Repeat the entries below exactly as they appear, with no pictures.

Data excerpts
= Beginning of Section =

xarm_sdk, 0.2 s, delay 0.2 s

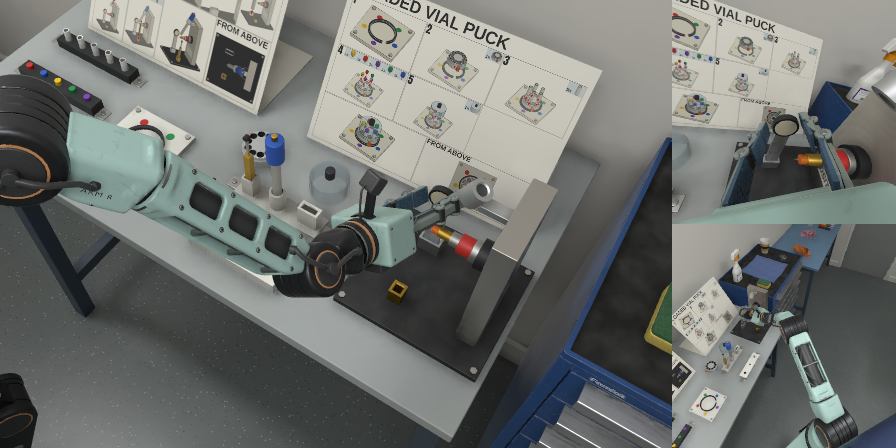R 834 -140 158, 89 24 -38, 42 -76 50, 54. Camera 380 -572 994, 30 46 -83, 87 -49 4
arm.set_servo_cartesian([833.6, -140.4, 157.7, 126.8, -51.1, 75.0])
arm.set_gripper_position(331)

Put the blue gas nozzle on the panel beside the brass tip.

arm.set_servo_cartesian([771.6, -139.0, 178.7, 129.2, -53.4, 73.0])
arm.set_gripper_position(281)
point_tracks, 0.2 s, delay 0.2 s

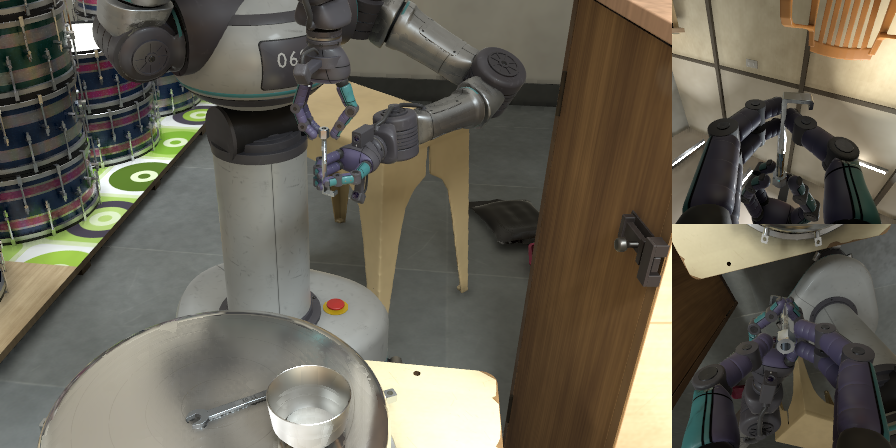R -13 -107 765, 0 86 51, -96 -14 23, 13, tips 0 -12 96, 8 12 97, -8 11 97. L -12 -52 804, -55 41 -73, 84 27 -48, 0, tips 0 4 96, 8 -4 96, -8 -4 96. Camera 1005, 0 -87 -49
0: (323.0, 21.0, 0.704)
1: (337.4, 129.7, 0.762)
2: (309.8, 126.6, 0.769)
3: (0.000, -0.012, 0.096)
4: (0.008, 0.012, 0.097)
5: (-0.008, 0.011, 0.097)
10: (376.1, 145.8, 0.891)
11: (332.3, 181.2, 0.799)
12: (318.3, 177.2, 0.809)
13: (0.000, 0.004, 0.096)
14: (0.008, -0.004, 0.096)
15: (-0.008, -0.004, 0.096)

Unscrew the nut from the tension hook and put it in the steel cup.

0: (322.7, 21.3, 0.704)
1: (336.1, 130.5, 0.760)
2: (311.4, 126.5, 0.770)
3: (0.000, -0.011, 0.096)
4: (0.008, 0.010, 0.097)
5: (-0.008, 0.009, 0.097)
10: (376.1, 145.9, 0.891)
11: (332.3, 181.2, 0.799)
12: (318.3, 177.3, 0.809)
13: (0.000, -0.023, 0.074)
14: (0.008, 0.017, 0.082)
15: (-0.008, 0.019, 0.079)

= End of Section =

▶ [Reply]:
xarm_sdk, 0.2 s, delay 0.2 s

R 834 -140 158, 89 24 -38, 42 -76 50, 54. Camera 380 -572 994, 30 46 -83, 87 -49 4
arm.set_servo_cartesian([833.6, -140.4, 157.7, 126.8, -51.1, 75.0])
arm.set_gripper_position(331)

Put the blue gas nozzle on the panel beside the brass tip.

arm.set_servo_cartesian([771.6, -139.0, 178.7, 129.2, -53.4, 73.0])
arm.set_gripper_position(281)
point_tracks, 0.2 s, delay 0.2 s

R -13 -107 765, 0 86 51, -96 -14 23, 13, tips 0 -12 96, 8 12 97, -8 11 97. L -12 -52 804, -55 41 -73, 84 27 -48, 0, tips 0 4 96, 8 -4 96, -8 -4 96. Camera 1005, 0 -87 -49
0: (323.0, 21.0, 0.704)
1: (337.4, 129.7, 0.762)
2: (309.8, 126.6, 0.769)
3: (0.000, -0.012, 0.096)
4: (0.008, 0.012, 0.097)
5: (-0.008, 0.011, 0.097)
10: (376.1, 145.8, 0.891)
11: (332.3, 181.2, 0.799)
12: (318.3, 177.2, 0.809)
13: (0.000, 0.004, 0.096)
14: (0.008, -0.004, 0.096)
15: (-0.008, -0.004, 0.096)

Unscrew the nut from the tension hook and put it in the steel cup.

0: (322.7, 21.3, 0.704)
1: (336.1, 130.5, 0.760)
2: (311.4, 126.5, 0.770)
3: (0.000, -0.011, 0.096)
4: (0.008, 0.010, 0.097)
5: (-0.008, 0.009, 0.097)
10: (376.1, 145.9, 0.891)
11: (332.3, 181.2, 0.799)
12: (318.3, 177.3, 0.809)
13: (0.000, -0.023, 0.074)
14: (0.008, 0.017, 0.082)
15: (-0.008, 0.019, 0.079)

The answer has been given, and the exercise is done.